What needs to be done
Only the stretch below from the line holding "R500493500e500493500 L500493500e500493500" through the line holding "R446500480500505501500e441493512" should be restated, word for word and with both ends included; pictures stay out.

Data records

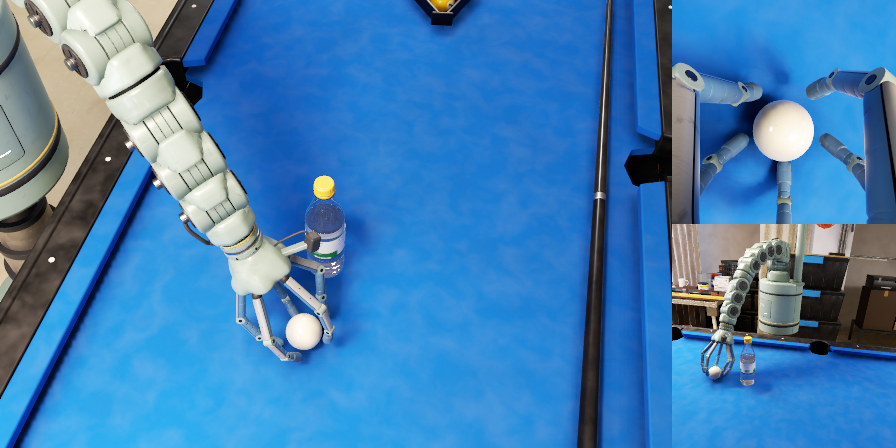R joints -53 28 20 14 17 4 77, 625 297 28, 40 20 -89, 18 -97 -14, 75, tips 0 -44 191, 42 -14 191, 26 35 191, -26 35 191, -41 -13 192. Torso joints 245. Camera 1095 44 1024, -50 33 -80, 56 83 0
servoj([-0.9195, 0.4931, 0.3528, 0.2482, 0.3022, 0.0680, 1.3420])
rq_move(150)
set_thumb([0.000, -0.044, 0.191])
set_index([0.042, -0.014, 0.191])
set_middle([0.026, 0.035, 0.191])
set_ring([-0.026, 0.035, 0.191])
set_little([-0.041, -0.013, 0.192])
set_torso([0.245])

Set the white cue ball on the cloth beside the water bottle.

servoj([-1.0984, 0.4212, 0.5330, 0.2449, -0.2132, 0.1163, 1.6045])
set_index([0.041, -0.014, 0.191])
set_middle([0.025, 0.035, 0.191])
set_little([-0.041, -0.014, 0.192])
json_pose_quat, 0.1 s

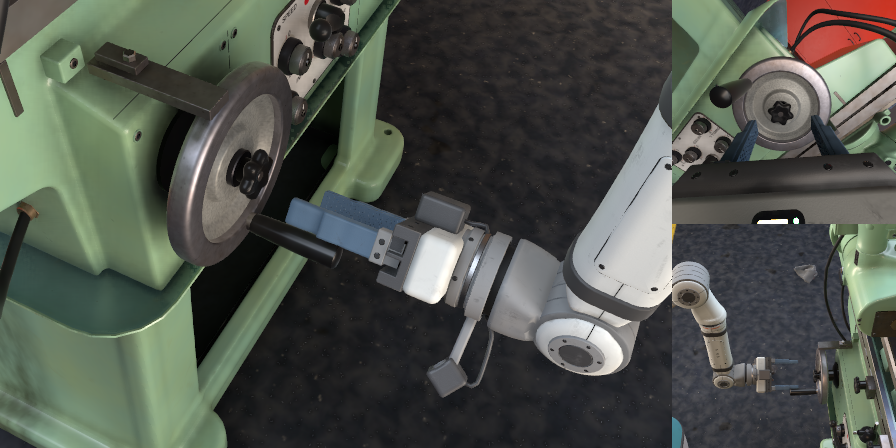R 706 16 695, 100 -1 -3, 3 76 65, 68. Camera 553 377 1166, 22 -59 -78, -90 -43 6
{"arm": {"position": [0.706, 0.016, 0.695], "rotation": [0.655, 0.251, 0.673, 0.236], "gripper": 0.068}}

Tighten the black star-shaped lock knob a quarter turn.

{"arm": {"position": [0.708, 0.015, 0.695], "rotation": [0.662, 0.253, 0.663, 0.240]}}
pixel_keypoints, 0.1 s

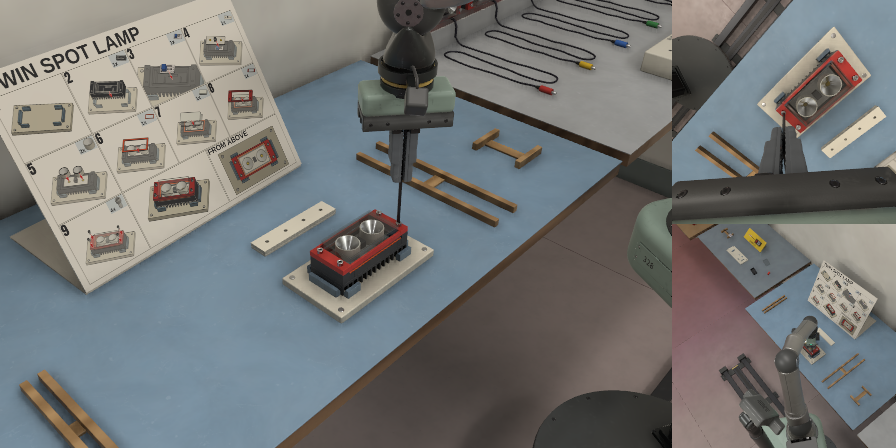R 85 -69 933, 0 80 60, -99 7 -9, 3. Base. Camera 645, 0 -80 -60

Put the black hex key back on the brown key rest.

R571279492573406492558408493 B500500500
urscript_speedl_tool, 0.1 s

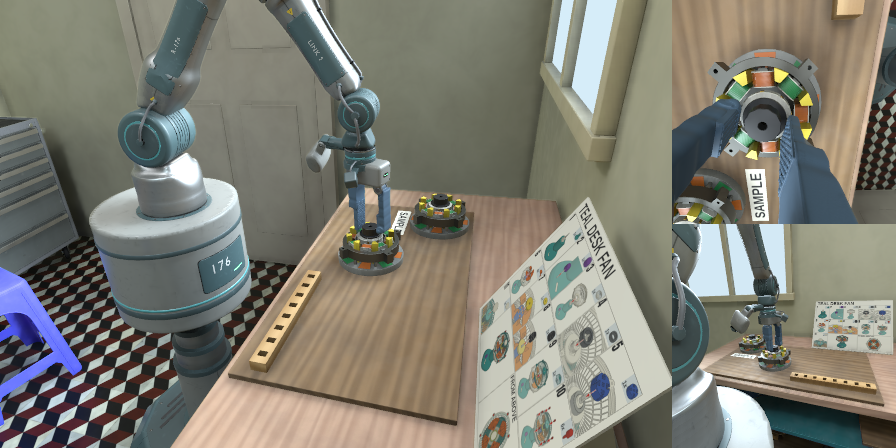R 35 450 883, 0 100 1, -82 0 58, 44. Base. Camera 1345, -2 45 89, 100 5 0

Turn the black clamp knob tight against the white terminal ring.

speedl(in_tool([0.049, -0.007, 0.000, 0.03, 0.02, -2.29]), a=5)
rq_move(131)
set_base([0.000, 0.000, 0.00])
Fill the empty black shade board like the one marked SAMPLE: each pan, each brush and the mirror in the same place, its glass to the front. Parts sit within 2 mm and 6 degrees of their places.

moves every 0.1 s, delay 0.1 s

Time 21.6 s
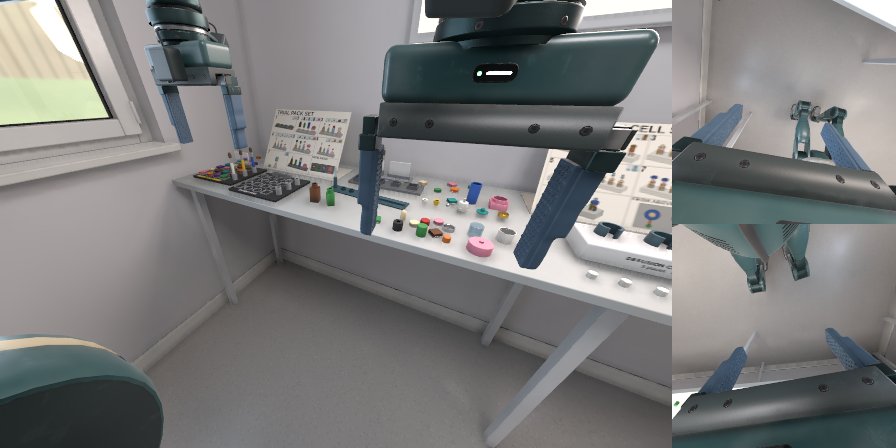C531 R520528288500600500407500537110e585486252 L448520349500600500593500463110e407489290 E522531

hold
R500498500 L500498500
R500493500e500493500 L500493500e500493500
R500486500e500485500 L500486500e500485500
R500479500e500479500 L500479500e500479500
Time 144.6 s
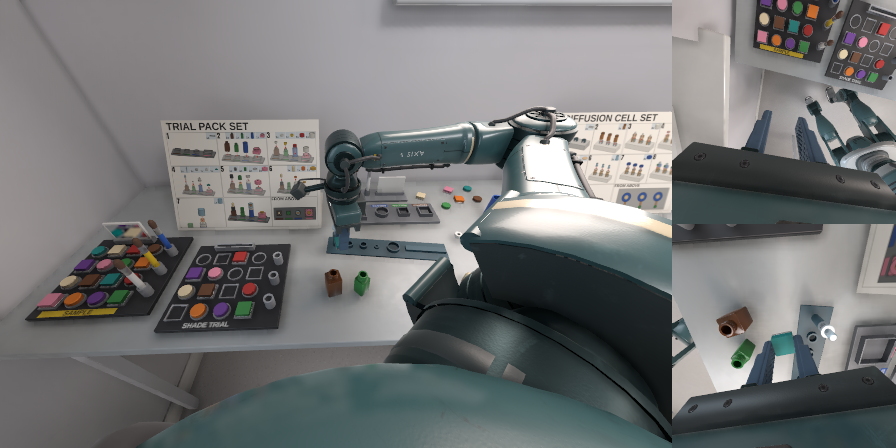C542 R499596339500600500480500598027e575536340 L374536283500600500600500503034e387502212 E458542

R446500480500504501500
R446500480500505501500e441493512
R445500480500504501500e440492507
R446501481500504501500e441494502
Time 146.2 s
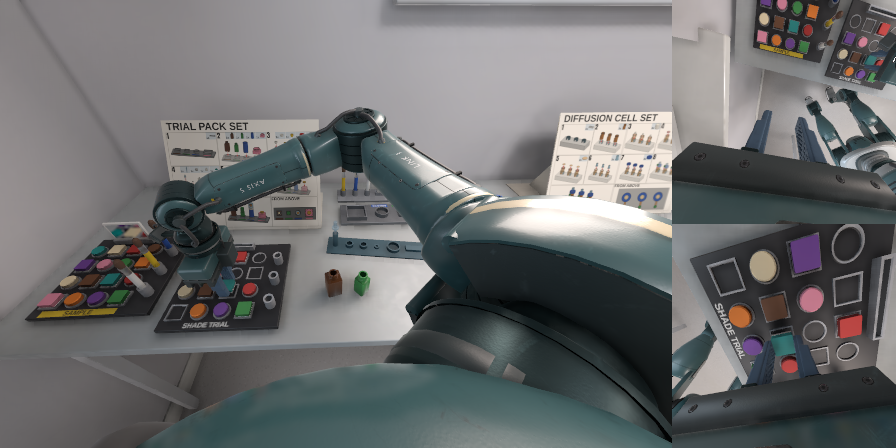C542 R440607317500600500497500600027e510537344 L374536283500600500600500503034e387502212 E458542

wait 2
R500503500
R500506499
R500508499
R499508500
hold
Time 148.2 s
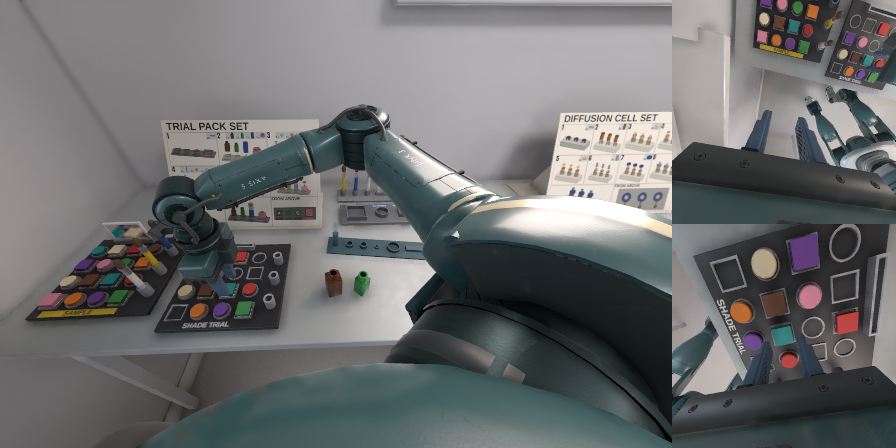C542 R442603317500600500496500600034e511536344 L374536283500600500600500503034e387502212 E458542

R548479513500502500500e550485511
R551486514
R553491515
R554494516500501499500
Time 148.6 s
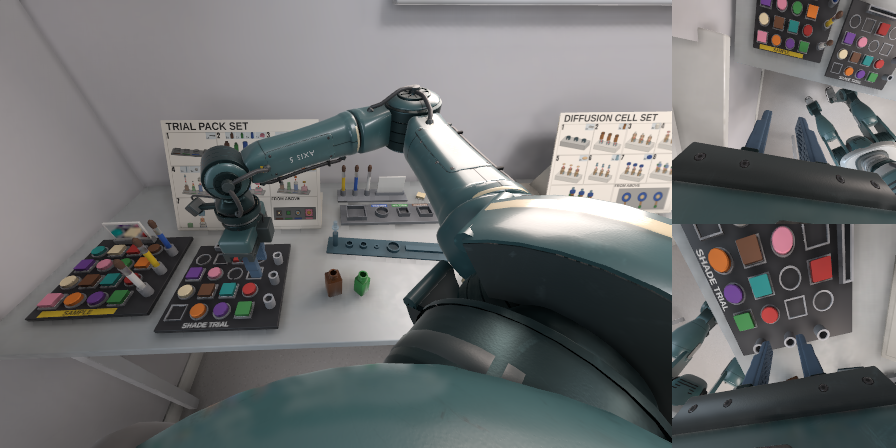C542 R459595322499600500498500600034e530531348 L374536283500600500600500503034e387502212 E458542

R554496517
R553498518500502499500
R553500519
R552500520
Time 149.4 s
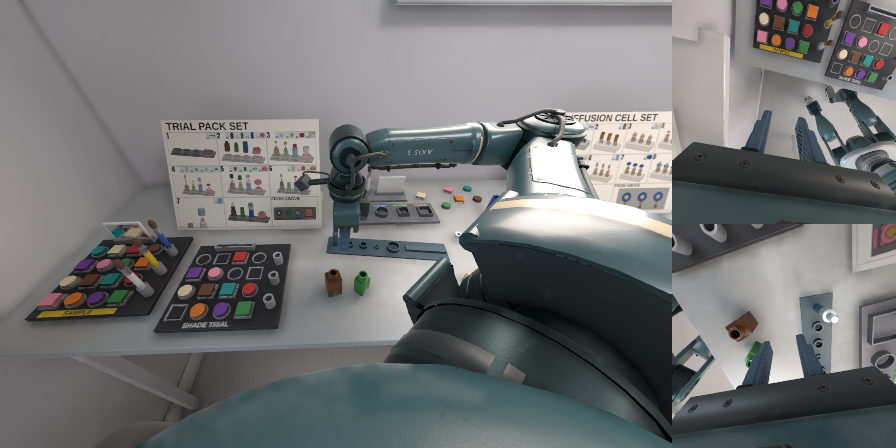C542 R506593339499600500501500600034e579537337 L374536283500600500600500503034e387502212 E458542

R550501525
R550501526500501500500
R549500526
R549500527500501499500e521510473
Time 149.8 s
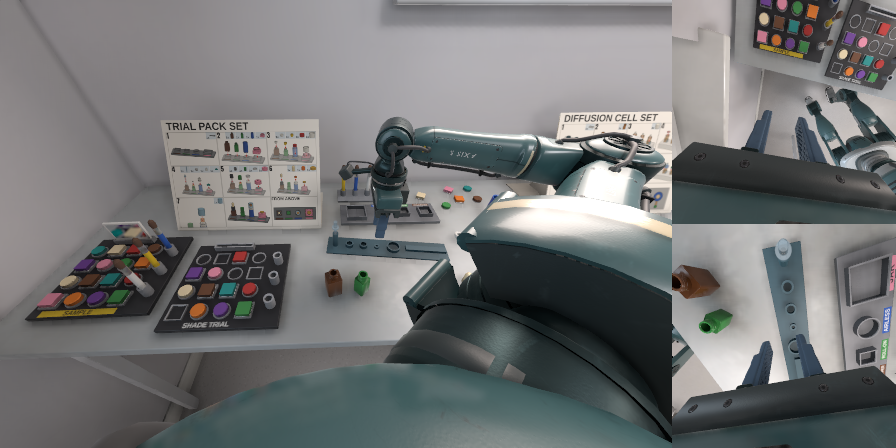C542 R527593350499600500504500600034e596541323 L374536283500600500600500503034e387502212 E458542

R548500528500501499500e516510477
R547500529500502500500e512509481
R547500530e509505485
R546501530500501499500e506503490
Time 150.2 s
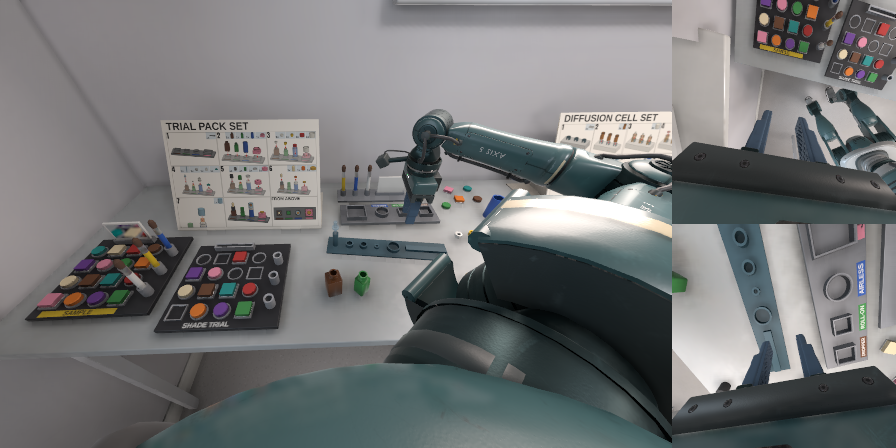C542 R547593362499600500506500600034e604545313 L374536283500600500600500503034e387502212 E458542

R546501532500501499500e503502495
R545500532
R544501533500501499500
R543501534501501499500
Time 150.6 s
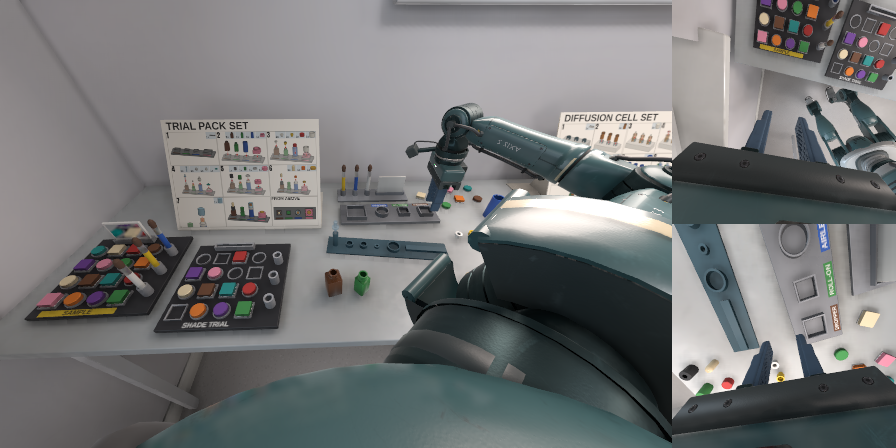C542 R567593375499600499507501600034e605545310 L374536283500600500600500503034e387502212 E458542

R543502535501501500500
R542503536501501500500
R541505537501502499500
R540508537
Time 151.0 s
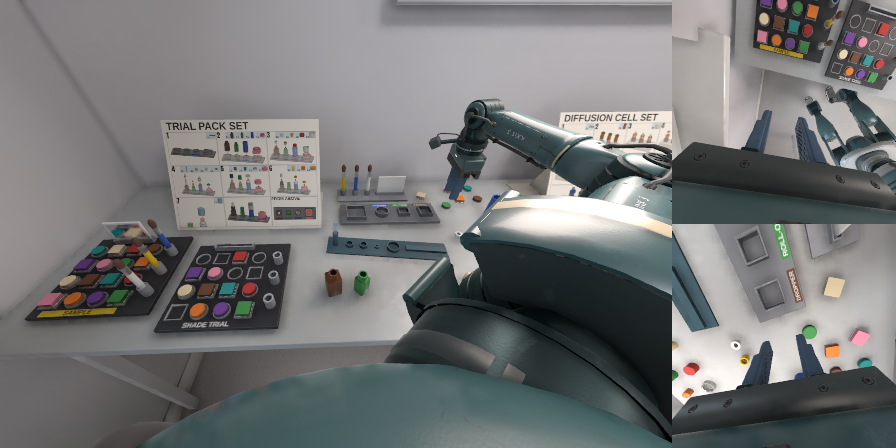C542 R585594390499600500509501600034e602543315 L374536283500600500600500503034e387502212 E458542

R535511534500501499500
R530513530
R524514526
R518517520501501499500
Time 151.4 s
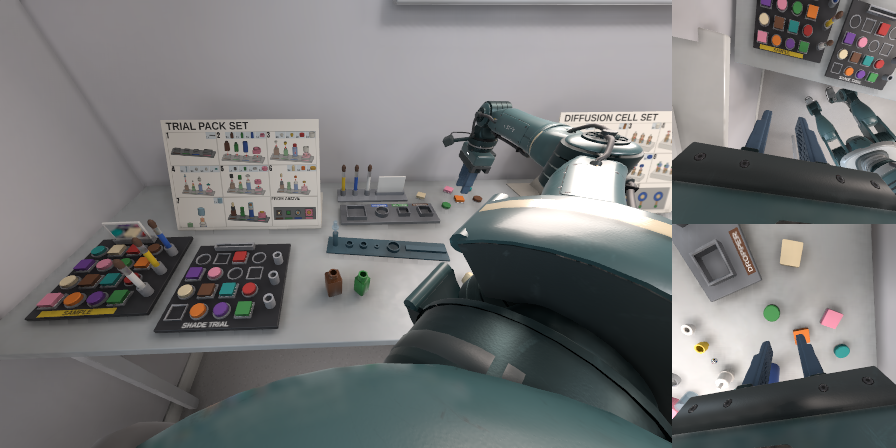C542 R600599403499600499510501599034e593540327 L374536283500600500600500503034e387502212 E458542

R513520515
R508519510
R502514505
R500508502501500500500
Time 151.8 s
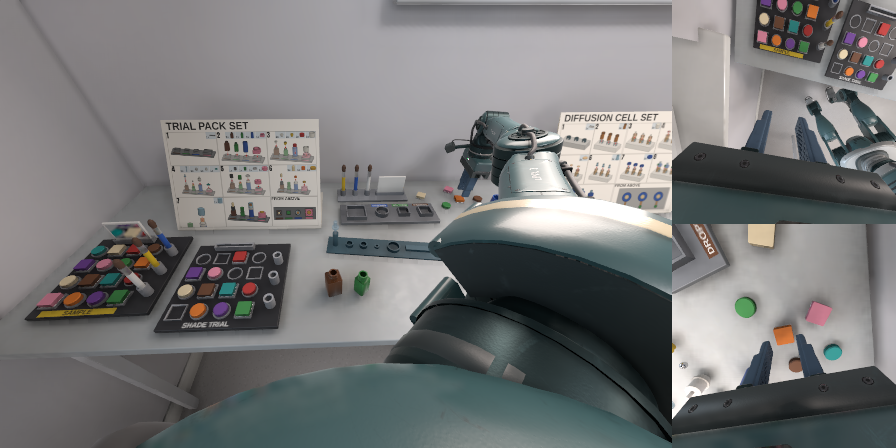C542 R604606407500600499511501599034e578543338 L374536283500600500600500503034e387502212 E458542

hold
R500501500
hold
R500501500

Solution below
R500493500e500493500 L500493500e500493500
R500486500e500485500 L500486500e500485500
R500479500e500479500 L500479500e500479500
Time 144.6 s
C542 R499596339500600500480500598027e575536340 L374536283500600500600500503034e387502212 E458542

R446500480500504501500
R446500480500505501500e441493512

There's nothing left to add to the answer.